Mortonity Report.

I admire, above all else, the subtlety that an actress can bring to a role. Besides this subtlety, consistency is also crucial to an actress’ career and performance. Samantha Morton is a particularly fascinating actress and one who has consistently used her subtlety to its most effective. Morton is a British actress but has worked with a variety of people, from gritty British directors such as Lynne Ramsay to Hollywood master Steven Spielberg. Her portfolio of work reflects her versatility and ability to apply herself to a variety of different genres, styles and stories. Here I will take a closer look at five of her greatest performances and think about how Samantha Morton portrays herself as an actress and a character. Perhaps it’s best to start with her most globally successful role in Spielberg’s Minority Report. Her portrayal of Agatha, the pre-cog used by a futuristic crime prevention programme to predict murders and crimes, is haunting and wonderfully minimalistic. Her character develops gradually and becomes more rounded and fascinating as each minute ticks by. Morton’s physical transformation is dazzling and yet it never seemed to receive as much attention as actresses such as Sigourney Weaver or Natalie Portman, who also shaved their heads for specific roles. Morton demonstrated her personal ability to translate to an American audience through Spielberg’s cyber-punk epic.

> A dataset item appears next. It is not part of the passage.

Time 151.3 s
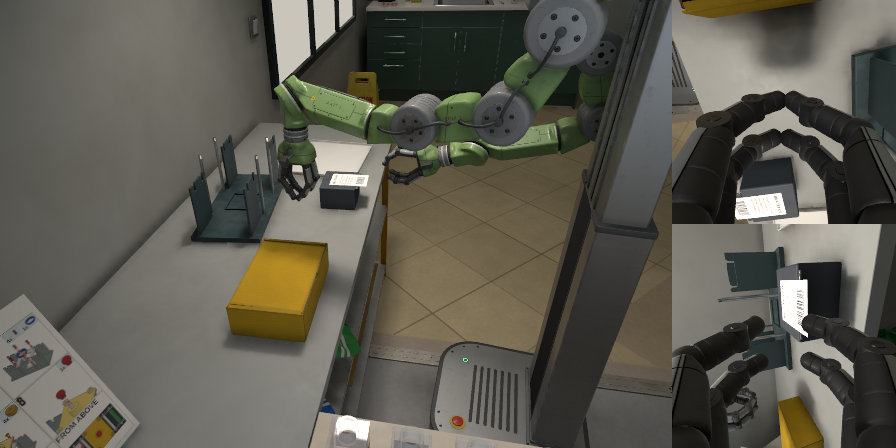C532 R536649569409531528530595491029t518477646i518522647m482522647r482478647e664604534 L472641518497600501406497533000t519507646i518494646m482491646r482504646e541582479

A film that balances an American aesthetic with the struggles often faced in the films of British directors, such as Ken Loach, is In America. Jim Sheridan beautifully combines fantasy and childhood imagination with gritty realism. Morton gives a raw and admirably ugly performance and is complimented perfectly by Paddy Considine. The two actors create a heartbreaking vision of a marriage that is being torn apart by a past tragedy. Morton gives a performance that centralises around maternity and resentment. She is a mother trying to deal with a huge loss and, as the cracks start to show, Morton propels herself brilliantly. Yet again, Samantha Morton plays her part in a collapsing relationship in Enduring Love. Her role here is complex and she manages to project a realistic image of a woman gradually crumbling under her partner’s possible paranoia. Morton is, once again, complimentary to her male co-star. Daniel Craig and Morton are electrifying to watch together and through their personal conflicts and turmoil we grow to care for them as individuals and as a couple.

Up until now, we have focussed upon Morton as a strong and feisty character. Yet, I personally think that Samantha Morton was at her best in Control. Playing the overly dependent and largely overlooked partner of Joy Division’s front man, Ian Curtis, Morton transformed into a completely new character. The character’s lack of self esteem was echoed in her soft delivery of dialogue and her addiction to Curtis (played by Sam Riley) is frustrating and fascinating to watch. Morton added an empathy to this film through a character consumed with love and longing. Samantha Morton is an exquisite actress. Her personal interpretations of these vast range of characters are more often than not the highlights of the films themselves. Due to my faith in Morton to consistently deliver, I am now determined to make time to watch Lynne Ramsay’s Morvern Callar.

Thanks for reading and let’s all keep supporting our beloved film industry.